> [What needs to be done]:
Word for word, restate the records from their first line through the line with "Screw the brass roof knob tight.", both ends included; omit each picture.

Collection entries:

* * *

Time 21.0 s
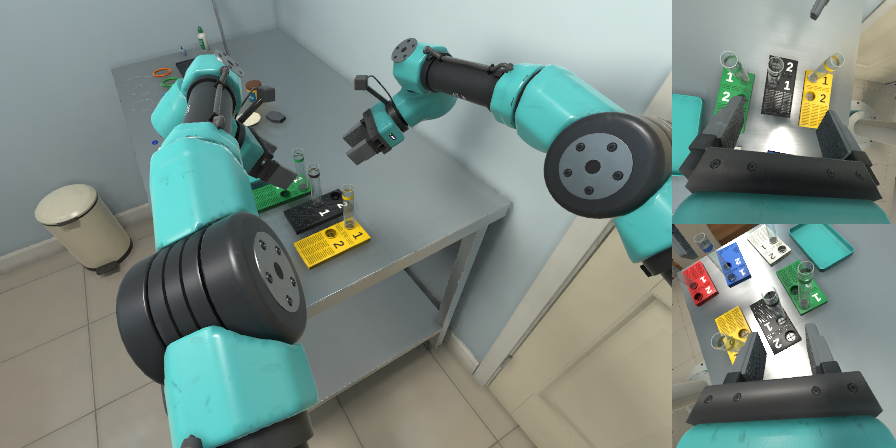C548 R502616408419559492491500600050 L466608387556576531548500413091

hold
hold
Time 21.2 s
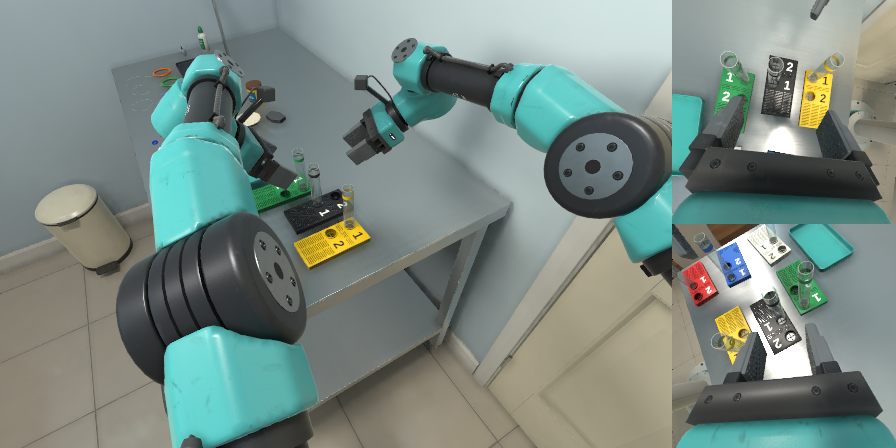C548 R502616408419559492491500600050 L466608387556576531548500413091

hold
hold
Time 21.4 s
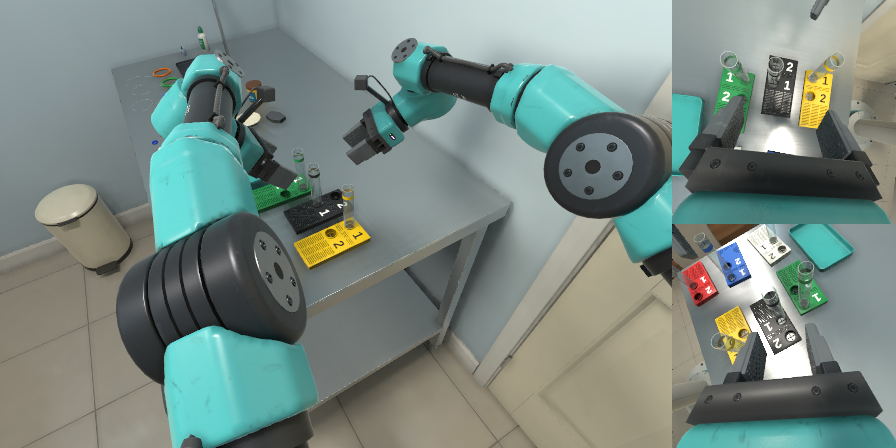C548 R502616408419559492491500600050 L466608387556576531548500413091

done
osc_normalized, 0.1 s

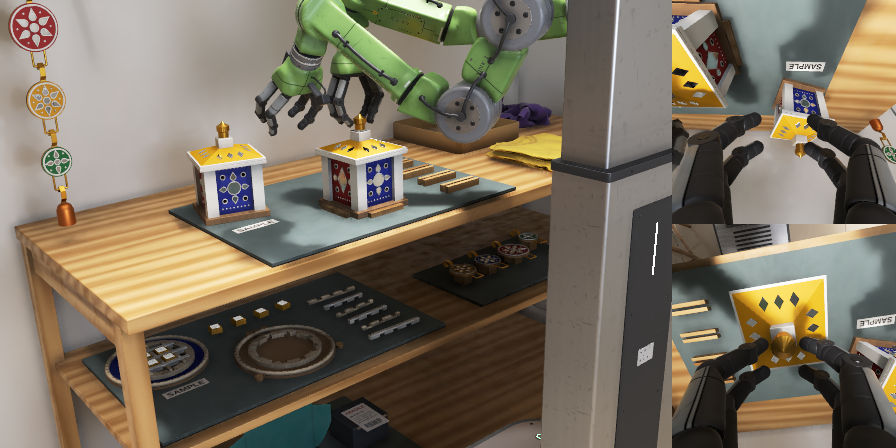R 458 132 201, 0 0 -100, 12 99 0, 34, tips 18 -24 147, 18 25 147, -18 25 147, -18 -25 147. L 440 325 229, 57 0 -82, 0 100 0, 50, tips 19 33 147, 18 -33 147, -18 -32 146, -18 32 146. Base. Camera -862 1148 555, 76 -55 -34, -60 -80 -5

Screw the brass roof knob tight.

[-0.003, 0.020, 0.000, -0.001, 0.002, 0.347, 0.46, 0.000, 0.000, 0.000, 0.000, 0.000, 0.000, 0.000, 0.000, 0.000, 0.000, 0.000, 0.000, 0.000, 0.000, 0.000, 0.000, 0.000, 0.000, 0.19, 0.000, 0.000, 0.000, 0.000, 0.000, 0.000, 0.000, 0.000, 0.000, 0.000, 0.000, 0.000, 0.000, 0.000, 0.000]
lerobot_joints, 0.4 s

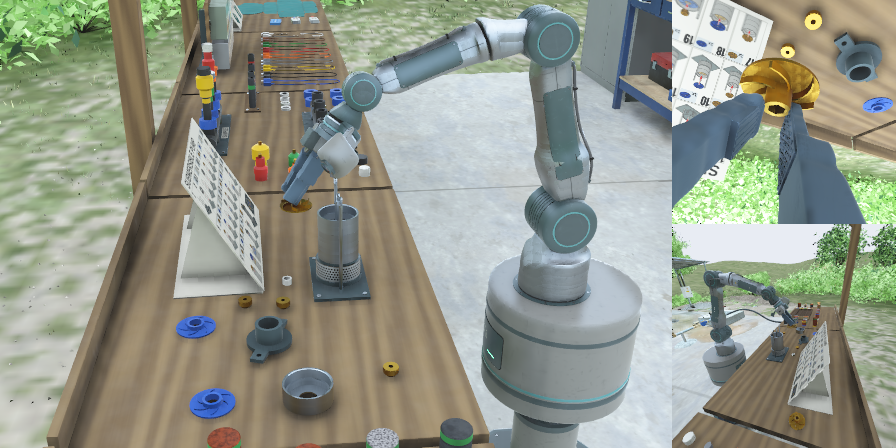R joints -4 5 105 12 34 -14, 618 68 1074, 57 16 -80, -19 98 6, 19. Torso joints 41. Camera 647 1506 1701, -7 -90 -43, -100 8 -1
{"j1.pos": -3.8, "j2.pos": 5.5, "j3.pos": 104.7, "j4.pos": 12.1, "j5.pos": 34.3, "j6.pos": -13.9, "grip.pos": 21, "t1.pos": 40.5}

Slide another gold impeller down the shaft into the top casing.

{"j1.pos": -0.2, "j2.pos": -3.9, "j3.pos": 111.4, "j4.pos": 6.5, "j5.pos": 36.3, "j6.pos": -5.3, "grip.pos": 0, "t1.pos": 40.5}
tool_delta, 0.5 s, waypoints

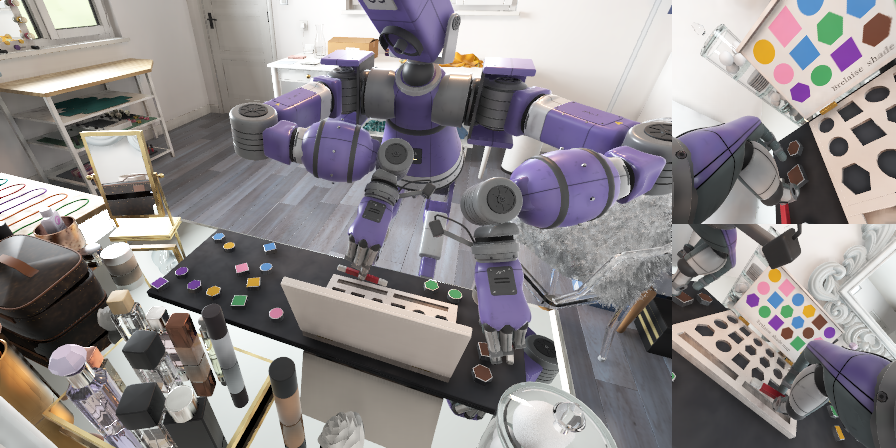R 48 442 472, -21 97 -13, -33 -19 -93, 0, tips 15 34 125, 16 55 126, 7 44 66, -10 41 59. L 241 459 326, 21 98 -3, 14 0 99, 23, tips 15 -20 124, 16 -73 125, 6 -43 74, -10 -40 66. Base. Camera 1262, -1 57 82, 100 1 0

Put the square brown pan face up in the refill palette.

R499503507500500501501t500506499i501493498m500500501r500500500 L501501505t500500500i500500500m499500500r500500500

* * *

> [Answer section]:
Time 21.0 s
C548 R502616408419559492491500600050 L466608387556576531548500413091

hold
hold
Time 21.2 s
C548 R502616408419559492491500600050 L466608387556576531548500413091

hold
hold
Time 21.4 s
C548 R502616408419559492491500600050 L466608387556576531548500413091

done
osc_normalized, 0.1 s

R 458 132 201, 0 0 -100, 12 99 0, 34, tips 18 -24 147, 18 25 147, -18 25 147, -18 -25 147. L 440 325 229, 57 0 -82, 0 100 0, 50, tips 19 33 147, 18 -33 147, -18 -32 146, -18 32 146. Base. Camera -862 1148 555, 76 -55 -34, -60 -80 -5

Screw the brass roof knob tight.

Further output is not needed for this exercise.